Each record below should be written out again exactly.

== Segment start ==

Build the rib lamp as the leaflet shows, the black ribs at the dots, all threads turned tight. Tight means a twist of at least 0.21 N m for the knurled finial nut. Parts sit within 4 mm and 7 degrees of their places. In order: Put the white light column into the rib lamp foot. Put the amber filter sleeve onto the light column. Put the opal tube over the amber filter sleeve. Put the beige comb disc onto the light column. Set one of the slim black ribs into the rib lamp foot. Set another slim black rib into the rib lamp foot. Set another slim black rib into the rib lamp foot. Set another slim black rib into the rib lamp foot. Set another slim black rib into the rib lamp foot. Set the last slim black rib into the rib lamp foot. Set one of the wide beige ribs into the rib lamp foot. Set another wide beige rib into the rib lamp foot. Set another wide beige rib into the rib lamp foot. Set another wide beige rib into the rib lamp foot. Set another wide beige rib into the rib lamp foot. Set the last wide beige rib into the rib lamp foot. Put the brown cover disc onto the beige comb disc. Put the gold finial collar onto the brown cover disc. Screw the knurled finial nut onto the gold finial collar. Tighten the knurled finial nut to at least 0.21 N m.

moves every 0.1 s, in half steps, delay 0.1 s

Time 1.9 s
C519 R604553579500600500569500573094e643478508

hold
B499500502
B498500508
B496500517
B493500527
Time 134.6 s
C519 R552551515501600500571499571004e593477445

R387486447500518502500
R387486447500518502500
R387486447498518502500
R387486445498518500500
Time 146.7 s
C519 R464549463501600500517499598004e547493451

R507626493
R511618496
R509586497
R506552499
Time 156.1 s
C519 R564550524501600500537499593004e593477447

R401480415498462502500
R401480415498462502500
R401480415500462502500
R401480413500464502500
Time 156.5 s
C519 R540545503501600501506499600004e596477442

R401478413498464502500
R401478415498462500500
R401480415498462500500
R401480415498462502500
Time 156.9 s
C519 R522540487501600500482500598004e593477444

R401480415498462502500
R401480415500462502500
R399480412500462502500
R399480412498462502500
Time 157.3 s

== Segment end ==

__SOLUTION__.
Build the rib lamp as the leaflet shows, the black ribs at the dots, all threads turned tight. Tight means a twist of at least 0.21 N m for the knurled finial nut. Parts sit within 4 mm and 7 degrees of their places. In order: Put the white light column into the rib lamp foot. Put the amber filter sleeve onto the light column. Put the opal tube over the amber filter sleeve. Put the beige comb disc onto the light column. Set one of the slim black ribs into the rib lamp foot. Set another slim black rib into the rib lamp foot. Set another slim black rib into the rib lamp foot. Set another slim black rib into the rib lamp foot. Set another slim black rib into the rib lamp foot. Set the last slim black rib into the rib lamp foot. Set one of the wide beige ribs into the rib lamp foot. Set another wide beige rib into the rib lamp foot. Set another wide beige rib into the rib lamp foot. Set another wide beige rib into the rib lamp foot. Set another wide beige rib into the rib lamp foot. Set the last wide beige rib into the rib lamp foot. Put the brown cover disc onto the beige comb disc. Put the gold finial collar onto the brown cover disc. Screw the knurled finial nut onto the gold finial collar. Tighten the knurled finial nut to at least 0.21 N m.

moves every 0.1 s, in half steps, delay 0.1 s

Time 1.9 s
C519 R604553579500600500569500573094e643478508

hold
B499500502
B498500508
B496500517
B493500527
Time 134.6 s
C519 R552551515501600500571499571004e593477445

R387486447500518502500
R387486447500518502500
R387486447498518502500
R387486445498518500500
Time 146.7 s
C519 R464549463501600500517499598004e547493451

R507626493
R511618496
R509586497
R506552499
Time 156.1 s
C519 R564550524501600500537499593004e593477447

R401480415498462502500
R401480415498462502500
R401480415500462502500
R401480413500464502500
Time 156.5 s
C519 R540545503501600501506499600004e596477442

R401478413498464502500
R401478415498462500500
R401480415498462500500
R401480415498462502500
Time 156.9 s
C519 R522540487501600500482500598004e593477444

R401480415498462502500
R401480415500462502500
R399480412500462502500
R399480412498462502500
Time 157.3 s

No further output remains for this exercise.